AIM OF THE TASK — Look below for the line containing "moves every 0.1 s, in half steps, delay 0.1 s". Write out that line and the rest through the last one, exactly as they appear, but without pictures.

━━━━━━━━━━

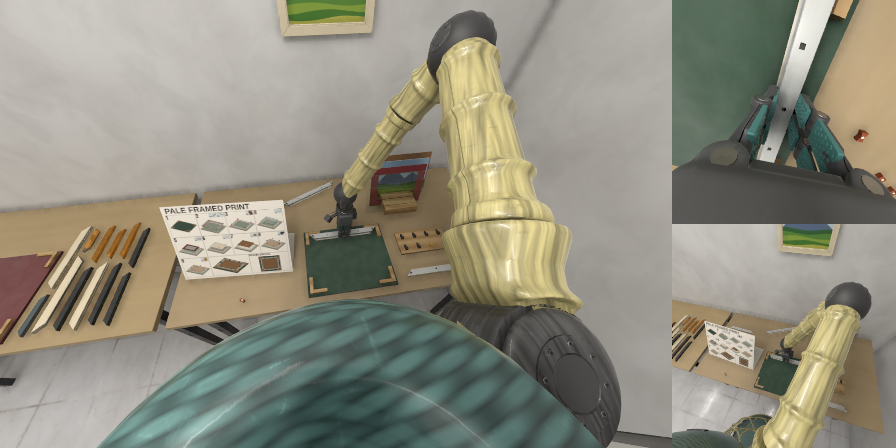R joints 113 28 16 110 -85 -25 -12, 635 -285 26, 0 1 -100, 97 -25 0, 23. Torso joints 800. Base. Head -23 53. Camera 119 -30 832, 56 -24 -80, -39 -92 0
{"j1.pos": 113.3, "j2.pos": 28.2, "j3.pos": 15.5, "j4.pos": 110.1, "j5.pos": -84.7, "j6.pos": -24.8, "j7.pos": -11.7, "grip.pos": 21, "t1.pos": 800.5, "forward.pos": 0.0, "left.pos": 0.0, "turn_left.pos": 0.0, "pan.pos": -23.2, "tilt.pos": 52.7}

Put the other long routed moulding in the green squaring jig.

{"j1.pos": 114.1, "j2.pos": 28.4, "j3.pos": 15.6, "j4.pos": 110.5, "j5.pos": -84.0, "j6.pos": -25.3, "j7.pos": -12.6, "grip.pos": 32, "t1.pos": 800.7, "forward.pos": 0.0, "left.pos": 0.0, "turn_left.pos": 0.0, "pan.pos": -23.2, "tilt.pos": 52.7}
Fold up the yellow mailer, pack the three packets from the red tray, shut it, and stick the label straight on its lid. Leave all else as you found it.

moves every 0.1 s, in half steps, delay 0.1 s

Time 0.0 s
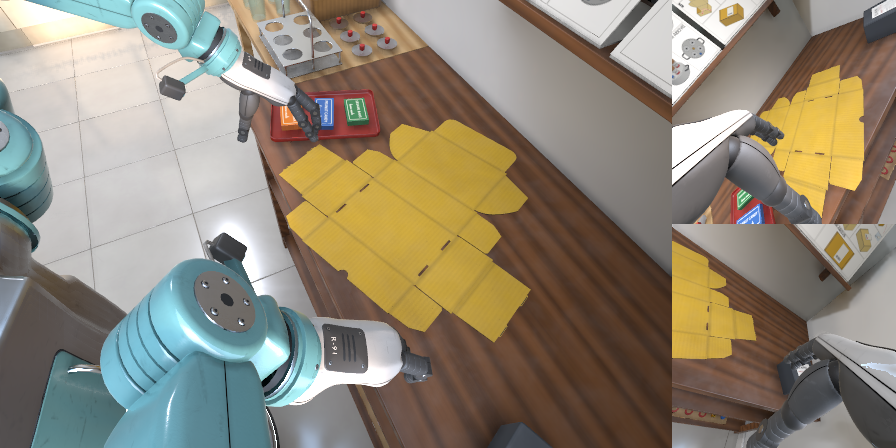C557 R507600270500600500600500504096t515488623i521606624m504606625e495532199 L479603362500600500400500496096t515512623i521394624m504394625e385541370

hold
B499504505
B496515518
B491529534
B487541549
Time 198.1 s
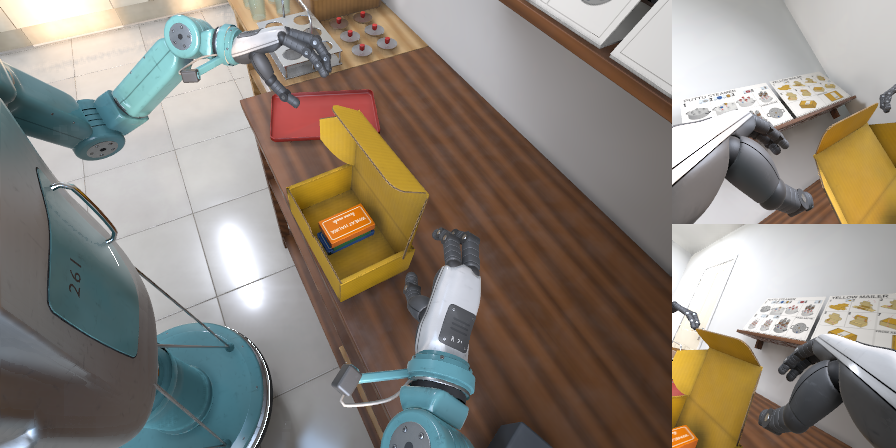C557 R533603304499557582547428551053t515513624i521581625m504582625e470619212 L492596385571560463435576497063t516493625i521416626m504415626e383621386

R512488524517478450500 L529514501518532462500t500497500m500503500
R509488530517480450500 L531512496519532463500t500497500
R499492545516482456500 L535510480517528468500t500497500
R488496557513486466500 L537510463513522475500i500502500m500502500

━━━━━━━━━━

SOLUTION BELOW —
moves every 0.1 s, in half steps, delay 0.1 s

Time 0.0 s
C557 R507600270500600500600500504096t515488623i521606624m504606625e495532199 L479603362500600500400500496096t515512623i521394624m504394625e385541370

hold
B499504505
B496515518
B491529534
B487541549
Time 198.1 s
C557 R533603304499557582547428551053t515513624i521581625m504582625e470619212 L492596385571560463435576497063t516493625i521416626m504415626e383621386

R512488524517478450500 L529514501518532462500t500497500m500503500
R509488530517480450500 L531512496519532463500t500497500
R499492545516482456500 L535510480517528468500t500497500
R488496557513486466500 L537510463513522475500i500502500m500502500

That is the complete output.